The `rangeProducer` coroutine produces a range of integers while the `sumConsumer` consumes all the numbers and sums them up. The two coroutines are bound together by `pipe`. Note that either of them could be replaced by a different coroutine of the same type and the other coroutine would still perform its job. Furthermore, though in this example both coroutines run in the IO monad, they are completely generic and could run in any monad.

## Components and combinators
### Module `Control.Concurrent.SCC.Types`
### Module `Control.Concurrent.SCC.Coercions`
### Module `Control.Concurrent.SCC.Primitives`
### Module `Control.Concurrent.SCC.Combinators`
### Module `Control.Concurrent.SCC.XML`

What can one do with a number of sources and sinks? The next layer tries to organize the answers. First, in module `Types` it defines the types of various actors on sources and sinks:

    type OpenConsumer m a d x r = AncestorFunctor a d => Source m a x -> Coroutine d m r
    type OpenProducer m a d x r = AncestorFunctor a d => Sink m a x -> Coroutine d m r
    type OpenTransducer m a1 a2 d x y r = 
       (AncestorFunctor a1 d, AncestorFunctor a2 d) => Source m a1 x -> Sink m a2 y -> Coroutine d m r
    type OpenSplitter m a1 a2 a3 a4 d x b r =
       (AncestorFunctor a1 d, AncestorFunctor a2 d, AncestorFunctor a3 d, AncestorFunctor a4 d) =>
       Source m a1 x -> Sink m a2 x -> Sink m a3 x -> Sink m a4 b -> Coroutine d m r

    newtype Consumer m x r = Consumer {consume :: forall a d. OpenConsumer m a d x r}
    newtype Producer m x r = Producer {produce :: forall a d. OpenProducer m a d x r}
    newtype Transducer m x y = Transducer {transduce :: forall a1 a2 d. OpenTransducer m a1 a2 d x y ()}
    newtype Splitter m x b = Splitter {split :: forall a1 a2 a3 a4 d. OpenSplitter m a1 a2 a3 a4 d x b ()}

The `Primitives` module exports a number of functions that create ''primitive'' consumer, producer, transducer, and splitter components. They are primitive in the sense of not depending on any other components.

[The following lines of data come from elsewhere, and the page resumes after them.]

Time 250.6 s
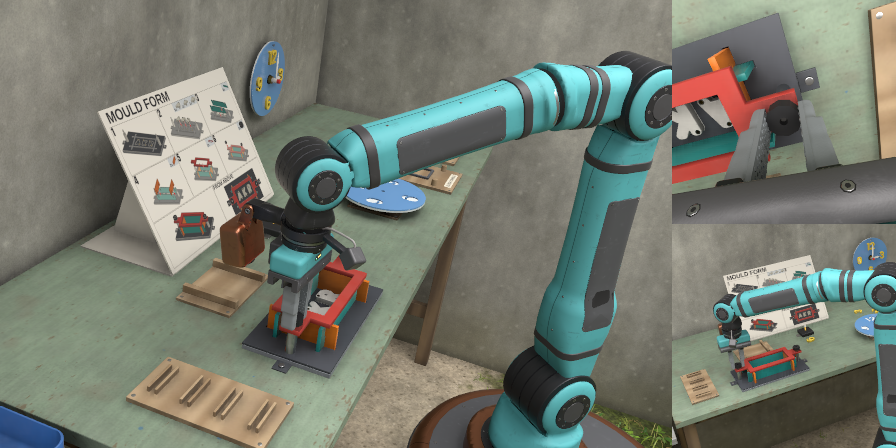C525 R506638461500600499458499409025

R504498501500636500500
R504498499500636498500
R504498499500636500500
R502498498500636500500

The `Combinators` module exports functions that combine primitive (or any other) components into more complex components.

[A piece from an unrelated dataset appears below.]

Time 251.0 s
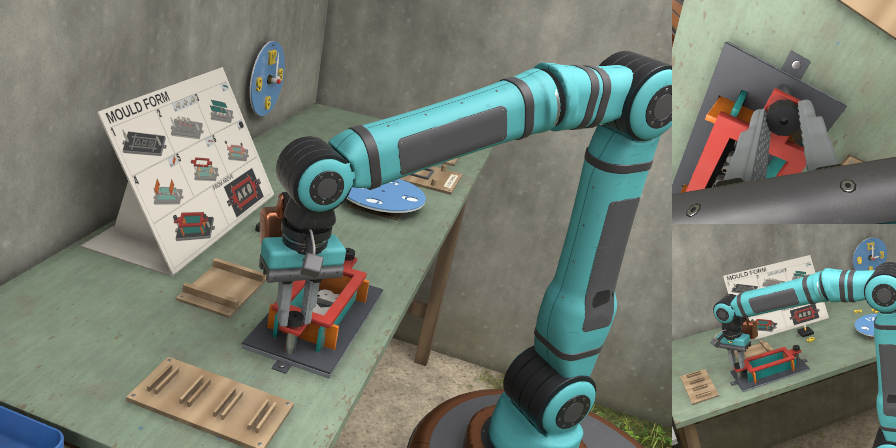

Module `XML` groups together the primitive components and their combinators useful for parsing, manipulating, and writing XML.

## Dynamic component configuration
### Module `Control.Concurrent.Configuration`

This is not so much a layer as an overlay, because it's quite generic. Any value can be made into a configurable component, provided that we supply the following information about it:

 * a name,
 * the maximum number of threads it can use, and
 * the cost of using the component.

In exchange for this data, the component provides the ability to optimize itself for any given number of available threads.

## The entire library
### Module `Control.Concurrent.SCC.Sequential`
### Module `Control.Concurrent.SCC.Parallel`
### Module `Control.Concurrent.SCC.Configurable`

Each of these three modules collect and re-export all lower-level modules of SCC with different configuration. Components and combinators exported by module ''Sequential'' always run sequentally, using a single thread. Those exported from ''Parallel'' always fork extra threads whenever they can. Finally, the ''Configurable'' module exports components that can be dynamically configured to use a given number of threads in the optimal way.

## The highest layer: Command-line shell language
### Module `Shell`

This layer exposes the entire framework functionality in a command-line shell interface.